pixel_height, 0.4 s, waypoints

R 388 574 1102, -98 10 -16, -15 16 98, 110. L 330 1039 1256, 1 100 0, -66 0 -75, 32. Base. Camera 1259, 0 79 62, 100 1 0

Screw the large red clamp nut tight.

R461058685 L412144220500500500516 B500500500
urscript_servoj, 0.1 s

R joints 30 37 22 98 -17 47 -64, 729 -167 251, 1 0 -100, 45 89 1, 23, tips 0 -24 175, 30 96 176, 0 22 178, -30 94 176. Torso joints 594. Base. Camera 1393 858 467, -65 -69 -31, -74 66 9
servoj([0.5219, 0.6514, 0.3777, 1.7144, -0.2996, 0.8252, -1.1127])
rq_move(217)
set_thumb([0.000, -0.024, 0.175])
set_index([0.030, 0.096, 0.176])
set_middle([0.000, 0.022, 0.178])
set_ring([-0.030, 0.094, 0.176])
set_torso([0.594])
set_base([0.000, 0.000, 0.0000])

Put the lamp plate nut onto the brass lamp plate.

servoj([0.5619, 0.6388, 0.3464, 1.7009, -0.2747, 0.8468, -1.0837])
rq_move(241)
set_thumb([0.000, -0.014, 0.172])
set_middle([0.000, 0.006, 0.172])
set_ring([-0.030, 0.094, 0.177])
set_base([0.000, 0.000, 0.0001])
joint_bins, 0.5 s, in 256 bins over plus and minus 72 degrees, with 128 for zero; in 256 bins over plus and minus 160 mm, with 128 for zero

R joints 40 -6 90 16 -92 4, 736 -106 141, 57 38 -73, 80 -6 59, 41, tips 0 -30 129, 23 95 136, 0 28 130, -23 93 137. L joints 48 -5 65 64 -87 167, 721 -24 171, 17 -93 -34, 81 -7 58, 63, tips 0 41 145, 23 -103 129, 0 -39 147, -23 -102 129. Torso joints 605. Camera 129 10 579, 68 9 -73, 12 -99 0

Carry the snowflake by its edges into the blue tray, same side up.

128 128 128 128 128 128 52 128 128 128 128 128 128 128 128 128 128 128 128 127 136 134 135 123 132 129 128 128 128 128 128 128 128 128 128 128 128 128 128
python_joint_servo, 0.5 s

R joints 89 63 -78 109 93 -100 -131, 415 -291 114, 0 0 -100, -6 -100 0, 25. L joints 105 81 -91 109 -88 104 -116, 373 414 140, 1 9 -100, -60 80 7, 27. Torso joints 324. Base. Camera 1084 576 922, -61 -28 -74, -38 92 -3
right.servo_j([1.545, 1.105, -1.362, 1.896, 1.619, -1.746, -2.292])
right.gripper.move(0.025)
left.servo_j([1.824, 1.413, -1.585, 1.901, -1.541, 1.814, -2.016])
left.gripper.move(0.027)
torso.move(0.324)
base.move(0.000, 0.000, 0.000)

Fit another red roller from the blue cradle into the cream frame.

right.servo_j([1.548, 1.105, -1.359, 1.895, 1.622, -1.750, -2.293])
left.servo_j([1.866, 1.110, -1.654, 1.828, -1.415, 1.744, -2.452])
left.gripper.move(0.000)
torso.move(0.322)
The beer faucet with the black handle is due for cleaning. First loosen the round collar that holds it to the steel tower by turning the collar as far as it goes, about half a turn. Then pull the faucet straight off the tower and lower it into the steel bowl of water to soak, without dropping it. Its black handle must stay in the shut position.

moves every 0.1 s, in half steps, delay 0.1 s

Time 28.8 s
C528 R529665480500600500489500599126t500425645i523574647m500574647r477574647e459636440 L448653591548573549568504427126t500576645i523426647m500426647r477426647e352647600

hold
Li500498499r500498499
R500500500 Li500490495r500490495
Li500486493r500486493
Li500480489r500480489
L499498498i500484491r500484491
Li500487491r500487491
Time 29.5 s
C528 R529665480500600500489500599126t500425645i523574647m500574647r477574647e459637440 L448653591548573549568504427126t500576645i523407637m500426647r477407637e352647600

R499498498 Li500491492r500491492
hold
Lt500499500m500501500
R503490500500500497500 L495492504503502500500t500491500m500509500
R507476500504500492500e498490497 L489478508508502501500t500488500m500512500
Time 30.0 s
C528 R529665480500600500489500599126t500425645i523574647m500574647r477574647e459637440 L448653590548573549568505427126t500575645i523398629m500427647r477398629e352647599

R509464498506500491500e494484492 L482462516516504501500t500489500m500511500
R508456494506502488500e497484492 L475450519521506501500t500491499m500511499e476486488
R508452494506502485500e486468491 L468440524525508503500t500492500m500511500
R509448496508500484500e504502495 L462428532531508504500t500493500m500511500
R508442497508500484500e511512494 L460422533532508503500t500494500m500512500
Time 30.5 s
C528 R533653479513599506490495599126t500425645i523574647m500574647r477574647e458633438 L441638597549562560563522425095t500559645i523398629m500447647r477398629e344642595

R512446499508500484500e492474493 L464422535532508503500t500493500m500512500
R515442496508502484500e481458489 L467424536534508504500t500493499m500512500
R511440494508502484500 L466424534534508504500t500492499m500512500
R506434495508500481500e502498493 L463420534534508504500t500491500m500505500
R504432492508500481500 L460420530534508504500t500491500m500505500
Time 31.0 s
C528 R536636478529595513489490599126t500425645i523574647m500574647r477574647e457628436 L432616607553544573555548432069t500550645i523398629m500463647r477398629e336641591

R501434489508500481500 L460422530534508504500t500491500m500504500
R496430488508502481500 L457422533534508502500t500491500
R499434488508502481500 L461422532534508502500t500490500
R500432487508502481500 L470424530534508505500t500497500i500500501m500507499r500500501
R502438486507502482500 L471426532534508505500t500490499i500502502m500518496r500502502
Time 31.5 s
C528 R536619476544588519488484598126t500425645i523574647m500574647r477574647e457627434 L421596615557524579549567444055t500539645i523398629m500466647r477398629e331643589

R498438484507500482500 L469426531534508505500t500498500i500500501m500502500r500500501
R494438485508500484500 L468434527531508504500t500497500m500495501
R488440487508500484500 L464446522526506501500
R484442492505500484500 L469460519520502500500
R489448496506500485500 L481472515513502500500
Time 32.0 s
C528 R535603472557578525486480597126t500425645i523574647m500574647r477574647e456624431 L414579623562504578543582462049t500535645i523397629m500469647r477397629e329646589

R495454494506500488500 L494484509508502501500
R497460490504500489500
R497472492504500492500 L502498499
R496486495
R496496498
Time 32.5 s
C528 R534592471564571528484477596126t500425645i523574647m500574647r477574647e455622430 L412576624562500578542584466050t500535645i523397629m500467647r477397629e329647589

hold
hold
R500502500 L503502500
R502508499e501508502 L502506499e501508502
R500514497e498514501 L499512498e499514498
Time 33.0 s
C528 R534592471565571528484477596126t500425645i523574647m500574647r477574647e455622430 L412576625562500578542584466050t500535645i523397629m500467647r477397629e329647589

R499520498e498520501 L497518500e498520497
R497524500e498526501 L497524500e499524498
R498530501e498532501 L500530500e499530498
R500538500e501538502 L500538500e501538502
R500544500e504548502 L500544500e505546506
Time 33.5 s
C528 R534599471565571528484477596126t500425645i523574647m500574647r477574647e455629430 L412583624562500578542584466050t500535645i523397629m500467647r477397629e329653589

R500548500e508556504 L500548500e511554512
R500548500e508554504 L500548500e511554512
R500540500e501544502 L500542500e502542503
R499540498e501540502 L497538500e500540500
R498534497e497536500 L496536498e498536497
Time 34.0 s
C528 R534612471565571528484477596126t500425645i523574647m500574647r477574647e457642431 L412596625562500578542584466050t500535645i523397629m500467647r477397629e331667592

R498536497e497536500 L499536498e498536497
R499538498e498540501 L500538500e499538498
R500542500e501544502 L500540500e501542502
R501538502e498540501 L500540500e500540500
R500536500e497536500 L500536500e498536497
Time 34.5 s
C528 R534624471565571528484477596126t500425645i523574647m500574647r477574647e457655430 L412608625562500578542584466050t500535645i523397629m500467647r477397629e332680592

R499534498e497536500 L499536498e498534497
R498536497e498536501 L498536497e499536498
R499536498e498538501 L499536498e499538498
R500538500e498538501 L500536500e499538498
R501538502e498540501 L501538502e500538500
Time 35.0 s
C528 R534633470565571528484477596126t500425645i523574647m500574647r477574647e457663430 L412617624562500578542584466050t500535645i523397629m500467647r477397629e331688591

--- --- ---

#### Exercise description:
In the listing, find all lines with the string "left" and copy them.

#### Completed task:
left.servo_j([1.824, 1.413, -1.585, 1.901, -1.541, 1.814, -2.016])
left.gripper.move(0.027)
left.servo_j([1.866, 1.110, -1.654, 1.828, -1.415, 1.744, -2.452])
left.gripper.move(0.000)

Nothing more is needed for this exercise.